A senior euro zone source was reported Sunday to say that France and Germany, as well as other euro zone nations, are pressuring Portugal to take a bailout, although Lisbon denies that such action is necessary.
While Germany denied the report, according to Reuters, the pressure is building on Lisbon to accept help from the European Union (EU) and the International Monetary Fund (IMF) in the wake of a sharp rise in Portuguese 10-year bonds.
At the end of last week, yields were at euro lifetime highs above 7%, with the yield of 5-year Portuguese bonds on the secondary market at 6.43% and 10-year paper trades at 7.26%. With Portugal scheduled to hold a bond auction in the coming week, the question is how long the nation will be able to sustain such high costs.
The source said, "France and Germany have indicated in the context of the Eurogroup that Portugal should apply for help sooner rather than later," and added that the Netherlands and Finland had also been of the same opinion.
While a Portuguese government spokesman said earlier in the day that Paris and Berlin were pushing for action, and a German finance minister said, "Germany is not pushing anyone to accept a bailout," an editorial in the Portuguese newspaper Publico said, "Only a miracle will save us from the IMF."
It is believed that if Lisbon accepts a bailout, it will mean protection for Spain, but so far the country has resisted.
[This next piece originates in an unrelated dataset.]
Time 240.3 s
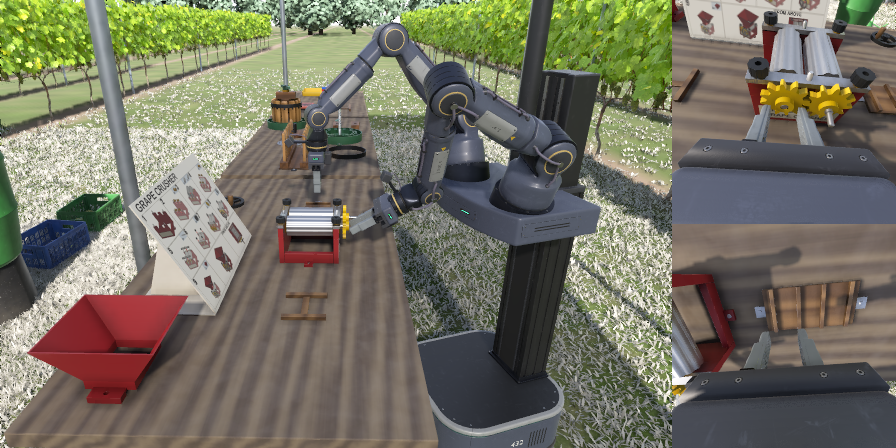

The source said, "The real battle will be the battle of Spain—but there I think we have much higher chances of success." If Spain has to be bailed out, it will strain the resources of the IMF.
In a Reuters poll last week of economists, almost all said that Portugal would have to be rescued. But another senior euro zone source said, "Portugal has not requested it—you cannot force somebody to want something. Strictly arithmetically speaking, it would not be necessary, but given the hysterics of some market participants it may become useful."